Genomic Data from Multiple Data Sets: Methods, Pros, and Cons

Genomic data from multiple data sets: Methods, pros, and cons

Monday, May 11, 2015

Jane Costello Ph.D., Duke University

 

Description

In understanding the cause of many diseases, the search for genes has moved from the identification of rare high-risk variants to that of common low-risk variants. The size of samples required for adequate power has correspondingly increased. In the study of gene by environment interaction (G-E) models of disease risk, pooling data from different completed or ongoing studies is viewed as a time- and cost-effective alternative to the conduct of large, new investigations designed to collect detailed phenotypic and “envirotypic” information. Unfortunately, attempts to pull together cases from existing data sets have faced significant challenges to date, in part because studies lack consistent rules and methods making diagnoses and for defining environmental risk.

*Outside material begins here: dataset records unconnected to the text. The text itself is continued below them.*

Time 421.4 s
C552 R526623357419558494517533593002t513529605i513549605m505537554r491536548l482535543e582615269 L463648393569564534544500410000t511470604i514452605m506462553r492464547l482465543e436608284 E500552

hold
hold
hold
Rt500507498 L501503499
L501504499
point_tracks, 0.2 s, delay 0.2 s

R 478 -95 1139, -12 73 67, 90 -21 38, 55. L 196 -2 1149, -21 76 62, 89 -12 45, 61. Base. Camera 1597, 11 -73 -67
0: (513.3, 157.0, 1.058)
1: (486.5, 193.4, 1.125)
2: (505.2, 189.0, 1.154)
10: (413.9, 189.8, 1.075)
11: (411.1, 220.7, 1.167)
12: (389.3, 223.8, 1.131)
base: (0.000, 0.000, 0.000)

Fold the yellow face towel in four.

Our project sought to develop and test a new methodology for pooling data from studies that used different measures to assess the same or similar constructs. In the present investigation, data was pooled from the National Longitudinal Study of Adolescent Health (Add Health), Great Smoky Mountains Study (GSMS), and Child Development Project (CDP) data sets. The proposed data harmonization methodology involved the creation of a calibration data set, in which two or more measures of the same or similar constructs, obtained from the same participants, are compared and the scores on each measure are mapped onto the other. Calibration samples may be internal to the primary samples of scientific interest (if both measures were used in an existing data set), or may be external (obtained de novo); our work involved both types of samples. We hope our investigation will provide an important tool for research across many areas of genomic research.